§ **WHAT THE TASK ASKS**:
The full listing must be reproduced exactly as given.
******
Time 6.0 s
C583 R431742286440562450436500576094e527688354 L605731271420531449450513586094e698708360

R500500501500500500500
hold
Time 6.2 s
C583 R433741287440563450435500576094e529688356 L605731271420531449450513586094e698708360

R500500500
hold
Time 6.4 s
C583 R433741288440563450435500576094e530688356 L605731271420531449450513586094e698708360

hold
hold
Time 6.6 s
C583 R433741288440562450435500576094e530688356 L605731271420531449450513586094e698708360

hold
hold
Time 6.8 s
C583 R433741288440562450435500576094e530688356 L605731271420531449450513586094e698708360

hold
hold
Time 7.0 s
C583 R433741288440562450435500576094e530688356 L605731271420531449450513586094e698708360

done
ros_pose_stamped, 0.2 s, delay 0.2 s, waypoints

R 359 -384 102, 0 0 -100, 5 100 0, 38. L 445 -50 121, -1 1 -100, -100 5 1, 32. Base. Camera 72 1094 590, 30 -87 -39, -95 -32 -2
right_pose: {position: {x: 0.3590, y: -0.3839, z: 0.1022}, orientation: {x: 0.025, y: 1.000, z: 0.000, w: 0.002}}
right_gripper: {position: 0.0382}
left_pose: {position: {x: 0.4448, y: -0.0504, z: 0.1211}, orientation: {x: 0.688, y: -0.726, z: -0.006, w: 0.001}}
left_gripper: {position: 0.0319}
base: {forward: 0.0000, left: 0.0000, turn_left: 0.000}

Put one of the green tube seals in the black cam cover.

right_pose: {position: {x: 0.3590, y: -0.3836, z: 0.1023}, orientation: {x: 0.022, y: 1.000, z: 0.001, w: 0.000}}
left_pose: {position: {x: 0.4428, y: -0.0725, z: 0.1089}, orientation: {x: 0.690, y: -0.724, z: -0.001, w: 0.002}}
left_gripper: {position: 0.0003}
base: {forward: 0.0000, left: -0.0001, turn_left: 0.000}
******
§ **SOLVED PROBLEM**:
Time 6.0 s
C583 R431742286440562450436500576094e527688354 L605731271420531449450513586094e698708360

R500500501500500500500
hold
Time 6.2 s
C583 R433741287440563450435500576094e529688356 L605731271420531449450513586094e698708360

R500500500
hold
Time 6.4 s
C583 R433741288440563450435500576094e530688356 L605731271420531449450513586094e698708360

hold
hold
Time 6.6 s
C583 R433741288440562450435500576094e530688356 L605731271420531449450513586094e698708360

hold
hold
Time 6.8 s
C583 R433741288440562450435500576094e530688356 L605731271420531449450513586094e698708360

hold
hold
Time 7.0 s
C583 R433741288440562450435500576094e530688356 L605731271420531449450513586094e698708360

done
ros_pose_stamped, 0.2 s, delay 0.2 s, waypoints

R 359 -384 102, 0 0 -100, 5 100 0, 38. L 445 -50 121, -1 1 -100, -100 5 1, 32. Base. Camera 72 1094 590, 30 -87 -39, -95 -32 -2
right_pose: {position: {x: 0.3590, y: -0.3839, z: 0.1022}, orientation: {x: 0.025, y: 1.000, z: 0.000, w: 0.002}}
right_gripper: {position: 0.0382}
left_pose: {position: {x: 0.4448, y: -0.0504, z: 0.1211}, orientation: {x: 0.688, y: -0.726, z: -0.006, w: 0.001}}
left_gripper: {position: 0.0319}
base: {forward: 0.0000, left: 0.0000, turn_left: 0.000}

Put one of the green tube seals in the black cam cover.

right_pose: {position: {x: 0.3590, y: -0.3836, z: 0.1023}, orientation: {x: 0.022, y: 1.000, z: 0.001, w: 0.000}}
left_pose: {position: {x: 0.4428, y: -0.0725, z: 0.1089}, orientation: {x: 0.690, y: -0.724, z: -0.001, w: 0.002}}
left_gripper: {position: 0.0003}
base: {forward: 0.0000, left: -0.0001, turn_left: 0.000}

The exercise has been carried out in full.